Alex Salmond chortled openly. The UK's negotiators had just weakened their position. Others attempted to explain that the assurances given to creditors did not mean an independent Scotland would walk away from its share of debt, but rather that the share-out of liabilities would have to be structured. This is far too complicated for most observers to grasp and so we are left with the overall impression that "Scot-free" may be a justified slur.
This neatly illustrates the current situation in the independence "debate". The SNP states the benefits of independence (both real and imaginary) almost entirely unchallenged. The Unionists fail to express their positions for fear of antagonising the famously touchy Scottish electorate by appearing to demean or to threaten them.
Because only one part of the Union is being allowed to vote on its future, the continuing UK (cUK) is positioned as a suitor. In such a sitution, you woo with flowers, meals and gifts - not hard explanations of financial reality.
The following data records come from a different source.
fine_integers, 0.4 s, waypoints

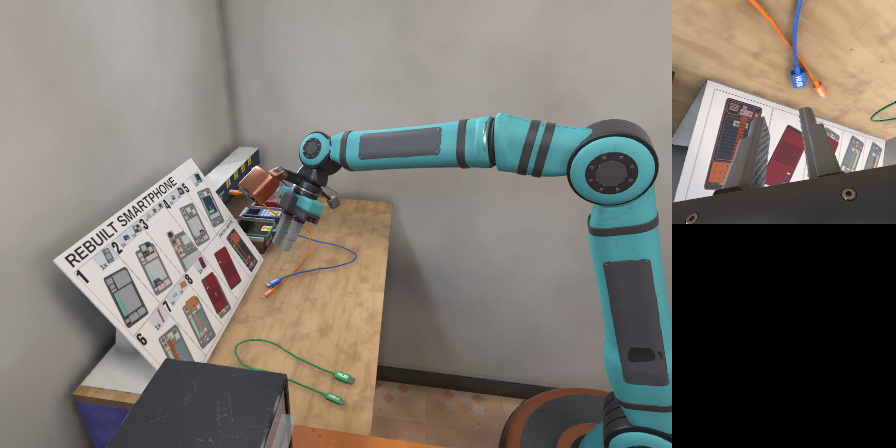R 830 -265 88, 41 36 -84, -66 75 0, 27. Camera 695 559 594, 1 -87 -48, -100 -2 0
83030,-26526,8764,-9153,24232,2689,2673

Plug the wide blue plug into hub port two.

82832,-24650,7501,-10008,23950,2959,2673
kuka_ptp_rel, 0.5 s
Hence the Scots are getting no explanation of the financial consequences of independence, but the likes of Gordon Brown are offering them new gifts to stay. The interests of the majority of citizens of the cUK who want the Scots to go are - it goes without saying - being thoroughly trashed by both sides.
Our creditors are bound to be considering the implications for them of independence, just as they would if a private sector borrower were in the process of dividing its business. If their debtor was a conglomerate, they might ask such questions as "when the Whisky and Tourism division separates from the Finance and Engineering business, will the two parts be new debtors, refinancing the entire debt, or will the smaller business be spun off with new debt raised to pay off a share of the old?" Or "Will the new owners pay a higher price to have the company debt-free so that we can be repaid from the increased equity?"
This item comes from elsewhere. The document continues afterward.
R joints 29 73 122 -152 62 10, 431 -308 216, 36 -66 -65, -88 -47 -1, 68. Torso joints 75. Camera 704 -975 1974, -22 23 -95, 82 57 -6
Their questions will be similar in the case of the UK's sovereign debt. Uncertainty has a price and I suspect they have told HM Treasury that unless the post separation debt structure is clarified, they will start to charge the UK more today. HMG is constantly borrowing to bridge the deficit between its income and outgoings. The UK's credit rating was already downgraded last year. If lenders are nervous to lend to an entity they know well, imagine their nervousness about major change.
In an ideal world, the two entitites would walk away with their fair share of the debt by dividing it in the same way they will divide assets. But the creditors will have a say in that. They have no obligation to consent to a division and are entitled to a say on the terms. For example, the BBC (without comment or explanation of the implications) interviewed a fund manager yesterday who stated the blindingly obvious fact that Scotland will have to pay higher interest on its debts. He explained politely that this would reflect its status as "a new borrower". In truth he and his colleagues have every right to be concerned about the prudence of the new government of a nation distinguished by an almost total absence of fiscal conservatives.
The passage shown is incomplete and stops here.